For many women, the menstrual cycle lasts between 25 and 31 days. Throughout the cycle, hormones fluctuate via communication between the brain, ovaries, and uterus. The main hormones that play a role in this process are estrogen (estradiol), progesterone, luteinizing hormone, and follicle-stimulating hormone. Since the concentration of all of these hormones varies throughout the menstrual cycle, we talk about two main phases: the follicular and the luteal, separated by ovulation.

In general, we have greater hormone levels during the luteal phase—with progesterone higher than estrogen—as the body prepares to nourish a fertilized egg. Hormone levels drop if there’s no fertilization, leading to the follicular phase, but estrogen tends to be higher than progesterone.

That differing ratio of hormones at each phase seems to influence our glucose control, as the body tries to conserve glucose for the parts of the process that are more energy-demanding, like ovulation and building up the uterine lining.

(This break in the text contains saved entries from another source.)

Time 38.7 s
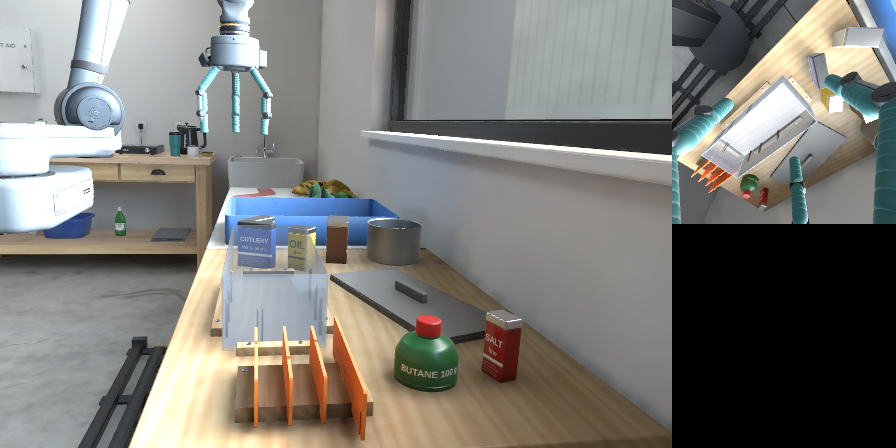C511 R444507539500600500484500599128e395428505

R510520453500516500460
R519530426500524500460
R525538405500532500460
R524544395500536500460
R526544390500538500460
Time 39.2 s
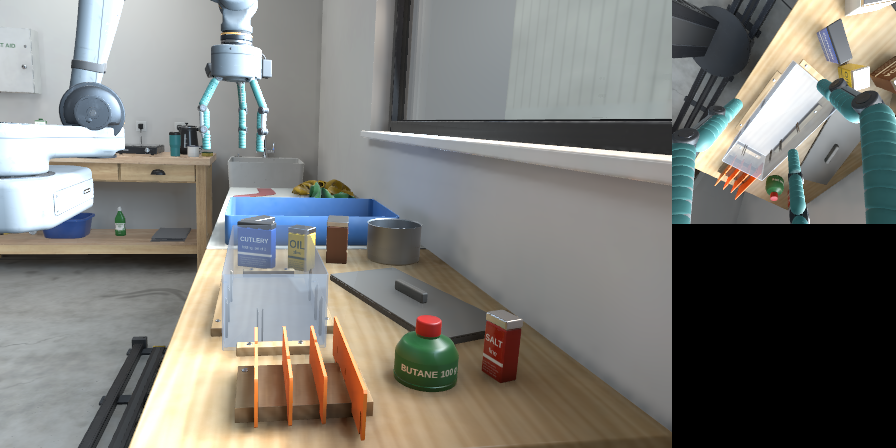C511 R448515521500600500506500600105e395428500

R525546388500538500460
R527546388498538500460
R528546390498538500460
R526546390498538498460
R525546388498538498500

Research shows that glucose tends to be higher during the luteal phase post-ovulation. The higher levels of progesterone (compared to estrogen) reduce insulin sensitivity, which means insulin isn’t as efficient at clearing glucose from your system, leading to higher circulating glucose.  

By contrast, glucose levels tend to be lower during the follicular phase, when estrogen is the dominant hormone. Estrogen has several beneficial metabolic effects, including modulating body fat and improving insulin sensitivity. (Indeed, when estrogen levels drop postmenopause, we sometimes see increased insulin resistance and risk of developing type 2 diabetes.)

It’s worth noting that oral contraceptives work by interfering with these normal hormone level changes and thus may affect the glucose effects. Still, research is mixed, and factors such as type (combined OCP vs. the mini pill), dose, potency, and androgenicity will influence a person’s hormonal profile.